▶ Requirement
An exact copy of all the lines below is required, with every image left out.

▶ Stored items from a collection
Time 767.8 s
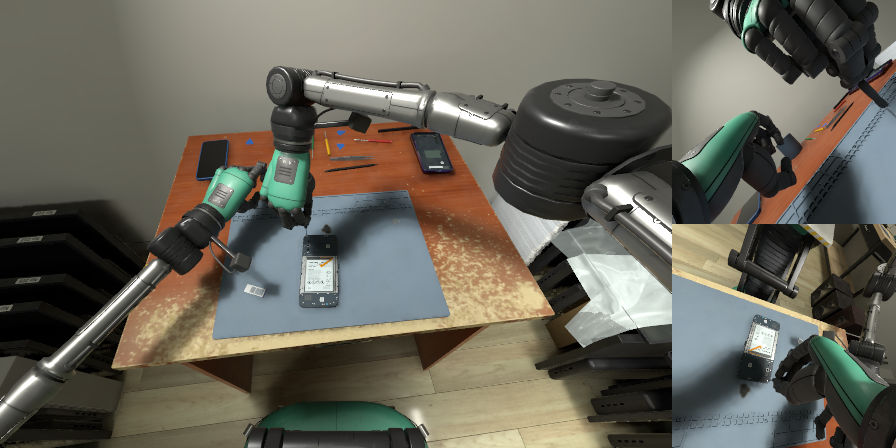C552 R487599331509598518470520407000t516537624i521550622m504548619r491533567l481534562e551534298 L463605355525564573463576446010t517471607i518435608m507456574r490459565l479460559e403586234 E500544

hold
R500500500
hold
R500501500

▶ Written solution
Time 767.8 s
C552 R487599331509598518470520407000t516537624i521550622m504548619r491533567l481534562e551534298 L463605355525564573463576446010t517471607i518435608m507456574r490459565l479460559e403586234 E500544

hold
R500500500
hold
R500501500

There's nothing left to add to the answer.